The most tedious part is slicing the rind, and because I need a sharp knife to do it, it’s not one of those “fun” tasks I can con the children into doing. Eventually fingers stinging from the acidic juice, the deed is done and then it’s just softening in water and melted sugar and then boiling the whole lot until a set is reached. If you don’t pay careful attention and stir regularly you may cause a skin, which may burst in a rather volcanic manner leaving you and the kitchen covered in boiling hot sticky sugar and orange peel. Providing you avoid doing this you will have loads of gorgeous jars of delicious orange marmalade shining back at you.
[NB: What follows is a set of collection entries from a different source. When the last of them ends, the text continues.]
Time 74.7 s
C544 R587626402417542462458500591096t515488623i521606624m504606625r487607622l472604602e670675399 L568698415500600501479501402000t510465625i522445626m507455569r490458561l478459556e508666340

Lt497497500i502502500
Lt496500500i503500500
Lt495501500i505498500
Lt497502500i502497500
If you line them up on the window they look like captured suns and always make me think of summer, despite the fact that I am making them in the dead of winter, with the wind and the rain lashing around the doors and windows. Even better is to spread some over a thick slice of white bread heavily coated in butter, a coffee by my side, a book in my hand and a fire in the hearth.

Winter seems an obvious time to think about food, all those lovely heartening stews and soups, big roast, bowls of porridge and whilst I often think of fish as a summer food I’ve been thinking about it a lot following the Hugh Fernley-Wittingstall programme on fish waste. I’ve never seen such criminal waste. One fisherman said “it might not be legally wrong but it is morally wrong” and he was right. I live here by the sea, a huge part of our economy comes from the sea but I was unaware of the senseless waste that our fishermen are being forced to throw away. I know all about tuna issues and farmed salmon but the concept of the quota missed me by completely. I was incensed to see those huge dead fish being thrown back overboard. There was a wonderful Ealing Comedies moment when the fishing fleet threw their “discards” overboard within paddling reach of the shore. Like Whisky Galore the locals made the most of their unusual harvest filleting the lovely free fish and making a feast of it.


The scientists say that the stock levels aren’t high enough and I have to respect their opinions as much as the fishermen’s, as I don’t yet know enough about the subject. But from what I can see, throwing back dead fish is wrong.


Maybe like marmalade we need to start thinking more about the season that the food is naturally available in and the quantities that it’s available and change our lifestyle accordingly?